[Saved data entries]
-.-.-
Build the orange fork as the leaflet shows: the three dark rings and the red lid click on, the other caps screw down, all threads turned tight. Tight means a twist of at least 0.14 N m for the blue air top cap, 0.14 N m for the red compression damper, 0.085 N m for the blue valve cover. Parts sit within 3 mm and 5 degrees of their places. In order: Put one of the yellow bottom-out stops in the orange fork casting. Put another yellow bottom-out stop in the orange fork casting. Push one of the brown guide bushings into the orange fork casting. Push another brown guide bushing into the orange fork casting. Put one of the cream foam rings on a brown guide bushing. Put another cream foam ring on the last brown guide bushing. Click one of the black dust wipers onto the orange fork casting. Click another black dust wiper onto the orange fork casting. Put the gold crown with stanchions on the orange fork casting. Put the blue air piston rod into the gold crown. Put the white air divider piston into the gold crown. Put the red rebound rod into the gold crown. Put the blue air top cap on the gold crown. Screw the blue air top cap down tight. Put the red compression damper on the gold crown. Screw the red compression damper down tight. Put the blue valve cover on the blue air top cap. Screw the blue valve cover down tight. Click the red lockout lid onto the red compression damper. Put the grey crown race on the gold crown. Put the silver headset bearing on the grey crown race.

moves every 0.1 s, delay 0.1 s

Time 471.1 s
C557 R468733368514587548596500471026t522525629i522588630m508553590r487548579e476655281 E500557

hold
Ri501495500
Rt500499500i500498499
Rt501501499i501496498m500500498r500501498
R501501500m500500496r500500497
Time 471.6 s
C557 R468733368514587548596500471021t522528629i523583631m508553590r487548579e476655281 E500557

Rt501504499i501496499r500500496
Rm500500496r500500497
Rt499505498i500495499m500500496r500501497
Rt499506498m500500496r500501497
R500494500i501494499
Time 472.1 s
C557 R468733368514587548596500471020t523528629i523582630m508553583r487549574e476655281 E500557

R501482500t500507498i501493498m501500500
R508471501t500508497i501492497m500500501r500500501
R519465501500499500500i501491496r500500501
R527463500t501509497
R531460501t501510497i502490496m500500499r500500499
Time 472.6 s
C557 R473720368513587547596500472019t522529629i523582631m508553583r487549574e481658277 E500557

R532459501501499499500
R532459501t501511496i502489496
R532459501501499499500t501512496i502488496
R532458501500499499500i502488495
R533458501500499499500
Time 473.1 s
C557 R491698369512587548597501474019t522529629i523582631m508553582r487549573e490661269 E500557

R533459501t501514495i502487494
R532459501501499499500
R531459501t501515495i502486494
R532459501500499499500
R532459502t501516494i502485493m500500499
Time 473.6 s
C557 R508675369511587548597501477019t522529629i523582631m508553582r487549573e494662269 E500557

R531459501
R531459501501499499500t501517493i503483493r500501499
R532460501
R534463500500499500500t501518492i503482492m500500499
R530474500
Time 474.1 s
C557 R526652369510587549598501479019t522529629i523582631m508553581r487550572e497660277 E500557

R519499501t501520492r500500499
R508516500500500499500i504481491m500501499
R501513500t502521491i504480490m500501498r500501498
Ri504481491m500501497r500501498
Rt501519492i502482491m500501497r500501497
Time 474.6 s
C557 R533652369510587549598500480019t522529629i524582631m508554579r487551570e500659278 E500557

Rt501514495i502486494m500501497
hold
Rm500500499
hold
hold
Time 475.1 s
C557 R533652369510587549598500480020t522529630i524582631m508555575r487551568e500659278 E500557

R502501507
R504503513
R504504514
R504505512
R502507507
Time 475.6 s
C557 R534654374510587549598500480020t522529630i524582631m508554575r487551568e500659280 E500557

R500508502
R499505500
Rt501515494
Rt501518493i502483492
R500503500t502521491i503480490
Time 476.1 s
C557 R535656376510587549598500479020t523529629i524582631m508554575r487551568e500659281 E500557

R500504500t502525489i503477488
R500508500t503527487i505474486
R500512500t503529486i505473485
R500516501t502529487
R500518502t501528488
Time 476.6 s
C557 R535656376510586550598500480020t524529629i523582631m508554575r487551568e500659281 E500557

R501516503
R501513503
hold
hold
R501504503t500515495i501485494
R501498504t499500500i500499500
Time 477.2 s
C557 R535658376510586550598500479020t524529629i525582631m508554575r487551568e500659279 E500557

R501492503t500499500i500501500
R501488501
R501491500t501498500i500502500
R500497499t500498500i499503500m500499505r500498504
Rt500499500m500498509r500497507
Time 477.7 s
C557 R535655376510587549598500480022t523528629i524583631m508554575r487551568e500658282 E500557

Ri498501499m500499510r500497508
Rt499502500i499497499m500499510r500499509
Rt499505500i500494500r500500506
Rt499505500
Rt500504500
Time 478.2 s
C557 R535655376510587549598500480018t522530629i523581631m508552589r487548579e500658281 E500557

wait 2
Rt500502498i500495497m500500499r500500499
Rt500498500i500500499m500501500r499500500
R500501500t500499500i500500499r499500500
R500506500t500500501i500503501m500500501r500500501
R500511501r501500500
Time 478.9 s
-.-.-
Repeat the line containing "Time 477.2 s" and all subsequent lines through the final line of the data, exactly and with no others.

Time 477.2 s
C557 R535658376510586550598500479020t524529629i525582631m508554575r487551568e500659279 E500557

R501492503t500499500i500501500
R501488501
R501491500t501498500i500502500
R500497499t500498500i499503500m500499505r500498504
Rt500499500m500498509r500497507
Time 477.7 s
C557 R535655376510587549598500480022t523528629i524583631m508554575r487551568e500658282 E500557

Ri498501499m500499510r500497508
Rt499502500i499497499m500499510r500499509
Rt499505500i500494500r500500506
Rt499505500
Rt500504500
Time 478.2 s
C557 R535655376510587549598500480018t522530629i523581631m508552589r487548579e500658281 E500557

wait 2
Rt500502498i500495497m500500499r500500499
Rt500498500i500500499m500501500r499500500
R500501500t500499500i500500499r499500500
R500506500t500500501i500503501m500500501r500500501
R500511501r501500500
Time 478.9 s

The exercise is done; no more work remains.